Kinetic and thermodynamic characterization of thermosonication-assisted extraction of bioactives from lapsi fruit juice optimized by ANN-GA
Abstract
The present study focuses on an extensive investigation into thermosonication as a novel process for enhancing the extraction of bioactive functional compounds from lapsi fruit juice. Process optimization was achieved by using artificial neural networks (ANN) coupled with a genetic algorithm (GA), finding optimum conditions to be 75% amplitude, 40 °C, and 60 minutes. The release performance of principal functional compounds, such as total phenolic content, total flavonoid content, antioxidant activity, and ascorbic acid, was also investigated under these optimized conditions. Among all the kinetic models used, the pseudo-second-order model demonstrated the best correlation (R2 = 0.99, χ2 = 0.09), which indicated that compound release occurred by chemisorption processes. The process also revealed an initial rapid extraction phase, which was then followed by a steady plateau at 60 minutes. The activation energies were in the range of 29.45 to 35.23 kJ mol−1, and this indicated the temperature dependence of the process. Thermodynamic studies revealed that the extraction was spontaneous under all tested temperatures (ΔG: −5.45 to −18.46 kJ mol−1), endothermic in nature (ΔH: 5.44 to 15.64 kJ mol−1), entropy-guided (ΔS: 18.03 to 57.23 J mol−1 K−1) and, therefore, capable of efficiently breaking down the cell walls and facilitating mass transfer.
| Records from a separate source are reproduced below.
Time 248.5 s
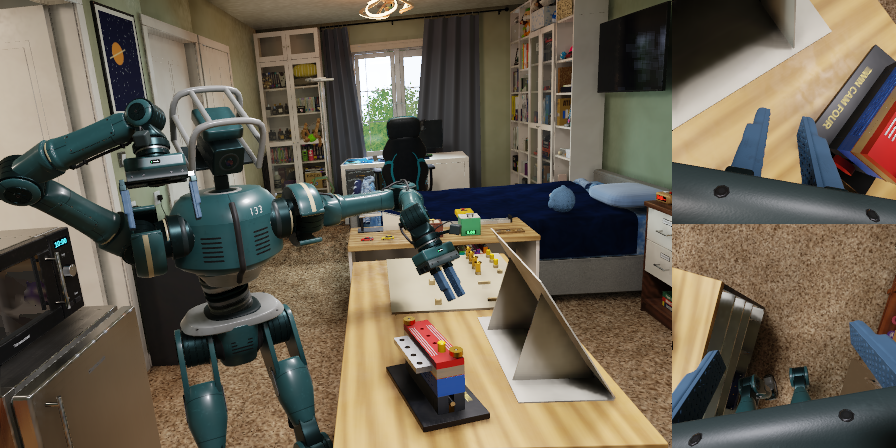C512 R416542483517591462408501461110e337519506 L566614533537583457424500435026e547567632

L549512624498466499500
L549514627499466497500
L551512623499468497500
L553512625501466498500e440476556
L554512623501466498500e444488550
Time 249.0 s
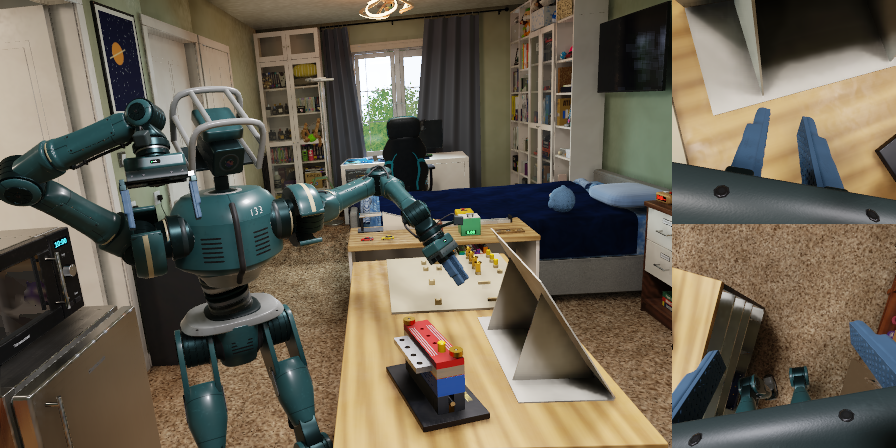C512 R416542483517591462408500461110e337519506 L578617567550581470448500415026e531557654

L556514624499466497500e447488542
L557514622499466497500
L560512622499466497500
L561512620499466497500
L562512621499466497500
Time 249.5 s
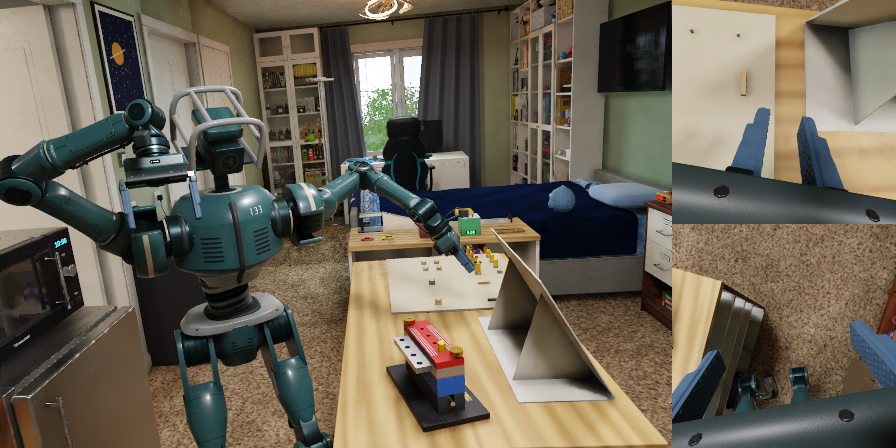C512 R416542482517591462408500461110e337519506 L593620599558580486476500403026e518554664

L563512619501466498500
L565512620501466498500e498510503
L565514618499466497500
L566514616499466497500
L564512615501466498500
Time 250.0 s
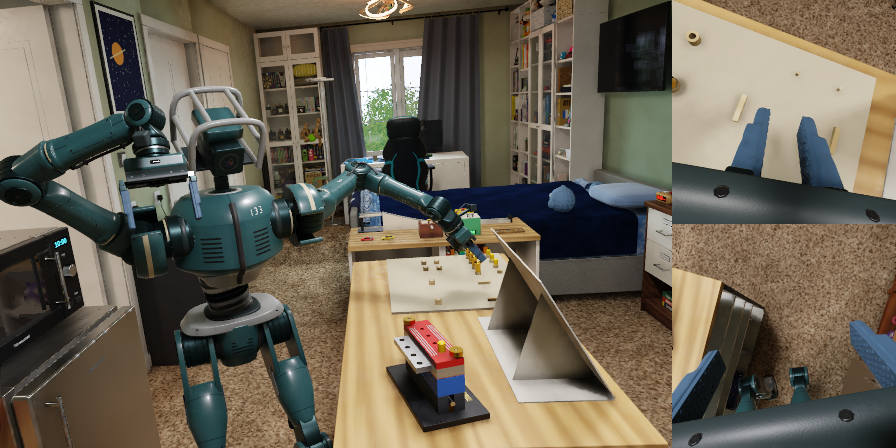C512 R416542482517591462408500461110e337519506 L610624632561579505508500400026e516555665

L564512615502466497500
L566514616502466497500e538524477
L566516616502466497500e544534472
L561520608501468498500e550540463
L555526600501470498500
Optimal extraction efficiency was achieved at 40 °C, beyond which heat-induced degradation of labile compounds was observed. Kinetic and thermodynamic studies confirm that thermosonication enables efficient, spontaneous, and temperature-dependent extraction of bioactives from Lapsi juice. The findings support its feasibility for energy-efficient, scalable industrial applications.